On the forty-fifth day of the lockdown, our family went out to dinner for the first time. Businesses had slowly started to open, according to the logic of the Party. Barbershops were among the first, probably because there was no online alternative. Banks came later, and then a barbecue place across the river opened its doors.

So there is hope that life can come back to some kind of normalcy. But it is unlikely that the US will have the same intense level of government action or the same degree of public acceptance and compliance, especially given the willful obtuseness of some people who minimize the risks or think that it is a hoax or that their faith will protect them. So it may take longer to bring the virus under control here.

Comments

  1. johnson catman says

    The willful ignorance, denial of reality, and insistence that social interaction (like religious services) continue by republicans/conservatives and the lying, ineptitude, and intentional blindness of The Orange Toddler-Tyrant and his administration are the reason that many in the US will needlessly become infected and die. The number of those residents that could have been saved through swift and decisive action is blood on the president’s hands. A contributing factor is the fact that there are idiots that continue to support him no matter what he says or does.
    .
    Under control . . . INDEED!
    He won’t take responsibility . . . OF COURSE!
    It will go away with warm weather . . . REALLY LOOKS LIKE IT!
    Only 15 cases and going to zero . . . IMMEDIATELY, RIGHT?!
    .
    Rage doesn’t even begin to describe my feelings.

  2. deepak shetty says

    @johnson catman
    I know a lot of people feel well deserved rage at the current President, his sycophants, his party and Fox news. However its still not clear to me why this same rage isn’t also directed to the common people who are His supporters -- I think I was reading something about Sweden where the Administration asked people to stay at home and they just did and their prime minister said something to the effect off “We are adults and we need to behave like adults” and most of their citizens actually did so without needing an actual government enforcement.
    The fact that so many US citizens dont listen isn’t just the toddler in chief’s doing. The distrust of actual expertise (Joe the Plumber knows more about the economy than actual economists!) is a deep rooted problem in the US.

  3. says

    I doubt the writer has left Chengdu and travelled since this began. Given how the regime controls the media and information, he likely only gets foreign news through a VPN. I have to wonder if his acccount was sanitized and approved before the New Yorker received it.
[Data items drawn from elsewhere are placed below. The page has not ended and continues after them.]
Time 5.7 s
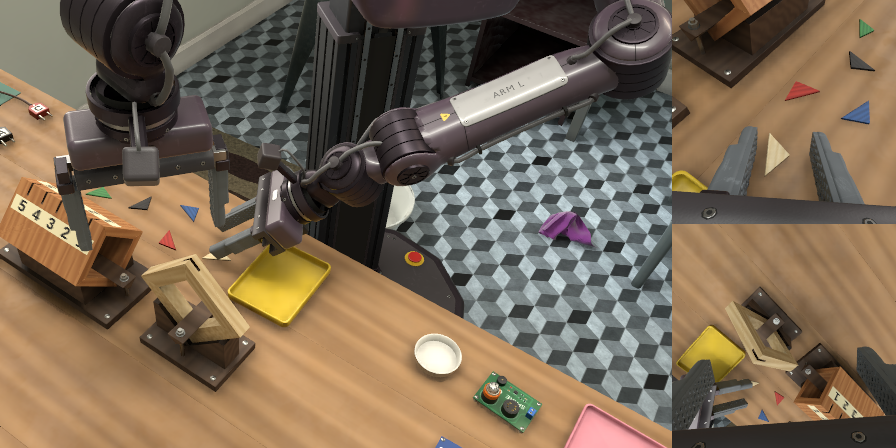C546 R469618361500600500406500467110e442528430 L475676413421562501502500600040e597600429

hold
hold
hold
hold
    Chengdu and Beijing are almost equally far from Wuhan. If the sick were going to leave Wuhan, which one are they more likely to head towards? A month ago, a woman named Huang left a women’s prison in Wuhan. It was already known she was infected, but she travelled anyway and did not follow quarantine within the capital. Who can honestly say how far it has spread on the mainland and how many died? How many others went to Beijing hoping for an answer?

    This fast food restaurant owner talks about “getting back to normal”, but that assumes the same number of customers will be there. How many will be missing from various businesses and companies across the country? Xi Limping can’t just say “they were never there”.